The government of former President Jair Bolsonaro spent less than half of the National Public Security Fund, the main source of public security funding for states, municipalities, and other public bodies, new data shows — this despite the fact that Mr. Bolsonaro’s tough-on-crime rhetoric was central to his political persona.

The former president endorsed a hard-line approach to fighting crime and often defended violent police actions that were questioned for their lethality, making him one of the politicians most supported by public security officials. 

The fund’s accumulated value reached BRL 6.3 billion (USD 1.3 billion) during the government of Mr. Bolsonaro, almost three times bigger than during all previous administrations since 2011. But only BRL 3.3 million were released for execution, of which 74 percent has not yet been spent.

The data is published in a report released on Monday by the NGO Instituto Sou da Paz. “The excess of bureaucracy between the federal executive and the states remains one of the main challenges for most states to be able to execute projects,” the report says.

This means that the federal government has failed to coordinate the use of resources efficiently. One of the reasons, as the NGO’s executive director Carolina Ricardo points out, is that over the last three years, the transfers only took place after the middle of the year.
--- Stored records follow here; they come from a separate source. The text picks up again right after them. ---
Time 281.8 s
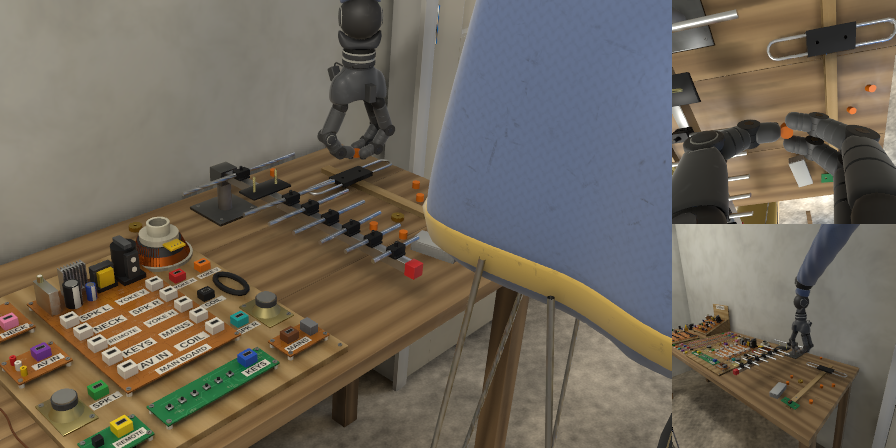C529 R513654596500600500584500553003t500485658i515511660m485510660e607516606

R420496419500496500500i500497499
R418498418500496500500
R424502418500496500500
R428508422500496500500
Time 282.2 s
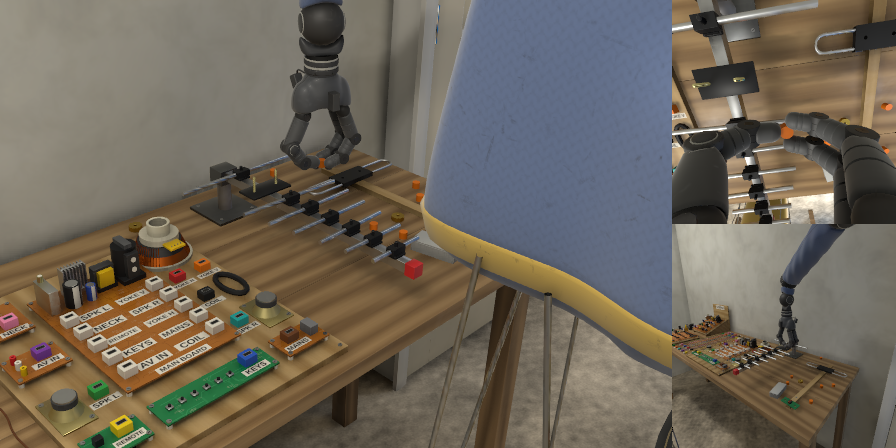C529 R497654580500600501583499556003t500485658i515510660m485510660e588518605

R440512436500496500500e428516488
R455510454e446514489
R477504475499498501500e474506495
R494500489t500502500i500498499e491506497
The Bolsonaro government even failed to comply with a law that it itself implemented, in 2022, to allocate 5 percent of the fund’s resources to combating violence against women. Only 0.2 percent, or BRL 3.7 million, was directed to that purpose last year. 

The National Public Security Fund was created in 2001 and is financed by resources from the state-run lotteries. In 2018, there was a change in the rules regarding the transfers made by Caixa Econômica Federal, the public bank that controls the lottery, which caused annual transfers to increase from around BRL 500 million to BRL 2 billion.